The market continued its downward trend resulting in a free-fall in stock prices on Valentine’s Day this year. Memes describing how Nifty was equally red as love appeared on screens as many traders booked losses following huge selloffs in equities yesterday. All the sectoral indices including auto, bank, oil & gas, PSU Bank, pharma, FMCG, metal, realty, and capital goods indices ended in the red.
The effect of the crash was aggravated with the Ukraine crisis raising concerns over oil supplies. Crude oil prices are already at a seven-year high owing to intermittent instances of clashes between Russia and Ukraine. If crude oil goes any higher, India will witness a higher pressure on its balance of payments, thus, raising the chances of higher inflation. A weakening rupee versus the dollar has led to foreign investors selling off Indian equities in large volumes.

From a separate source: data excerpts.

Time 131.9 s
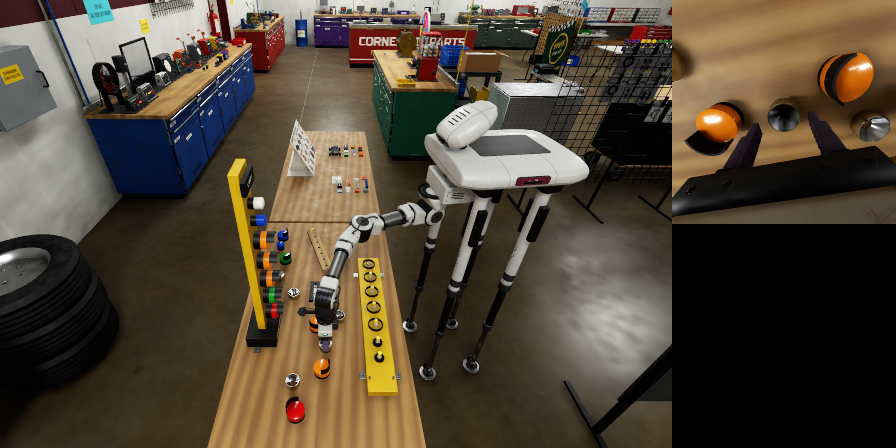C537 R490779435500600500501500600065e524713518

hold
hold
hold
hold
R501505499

Are we awaiting more volatility?
Amid the downsides synonymous with a fall in stock prices, many retail investors continue to ask if this is the right time to invest or enter the market. While many reiterate that you may start nibbling at some shares, especially, those that have fallen beyond 30-40 per cent. The global indices underscore volatility in the markets.
Vinit Pagaria-Head - Data and Research, StockEdge says, “Investing is a continuing activity and it would be futile for investors to try and time the markets. Having said that, the terrific rally that the Indian equities have witnessed post the Covid crash in March 2020 has left many being silent watchers with low equity allocations on their portfolios. On the other hand, a new breed of first-time equity investors has entered the fray, and for them, it had been a one-way uphill journey till now.
A correction in stock prices is an opportunity to add up on quality companies. However, there is a need to be extremely stock-specific as the liquidity-driven across-the-board rally is now showing signs of tiring out. The broader indices have seen a correction of 10-12% from recent highs, enabling value to emerge in many quality stocks.”
The market has sprung into action with Nifty already in green. While it looks like the markets have pulled back post the big fall, we may still have to wait to check if the market would hit 18,000 on the upside or slide up to 16,500 on the downside. Suresh Sadagopan, Managing Director & Principal Officer, Ladder7 Wealth Planners Pvt. Ltd says, “This is very difficult to predict. We cannot invest thinking the markets will go up or down. We need to invest based on our needs and with time on our side. Only those who give their investments enough time making money.”
Focus on adding value than growth
As of now IT sector shares are outperforming even in a spasmodic staggering market. Constantly changing narratives over bond yields or crude oil prices have led to very unsure investment and trading strategies. Neeraj Chadawar, Head - Quantitative Equity Research, Axis Securities says, “The market is currently in a consolidation phase.
However, yesterday’s reaction was more intense due to Geo-political tension and the rising crude prices, which were weighing on investors’ sentiments, resulting in a rise in volatility. We believe investors should utilize this increase in volatility to build positions in quality large-cap and mid-cap stocks as the earning expectations for Indian corporates remain strong.”
“The recent correction has paved the way for consolidation - both price-wise and time-wise. While some stocks have seen a sharp decline after a fabulous run-up over months, others have seen a time correction. Both are healthy for the structural setup of the markets and are necessary to take out weak hands.
The broader fundamentals have been strong and the quarterly numbers have been reasonably good as well. Nevertheless, global triggers like political risks and fears of tightening liquidity would continue to keep the markets volatile in the short run,” says Pagaria.
Sectoral rotation is expected to happen with some sectors yielding better results due to the effect of the pandemic as well a change in how many view investments. Exposure to equities must continue, though the focus must continue buying ‘quality stocks’ apart from bringing down the risk through investment in shares of specific sectors. Long-term investors must aim for a bit of sectoral rotation within the portfolio for continued returns and prevent it from going red in its entirety.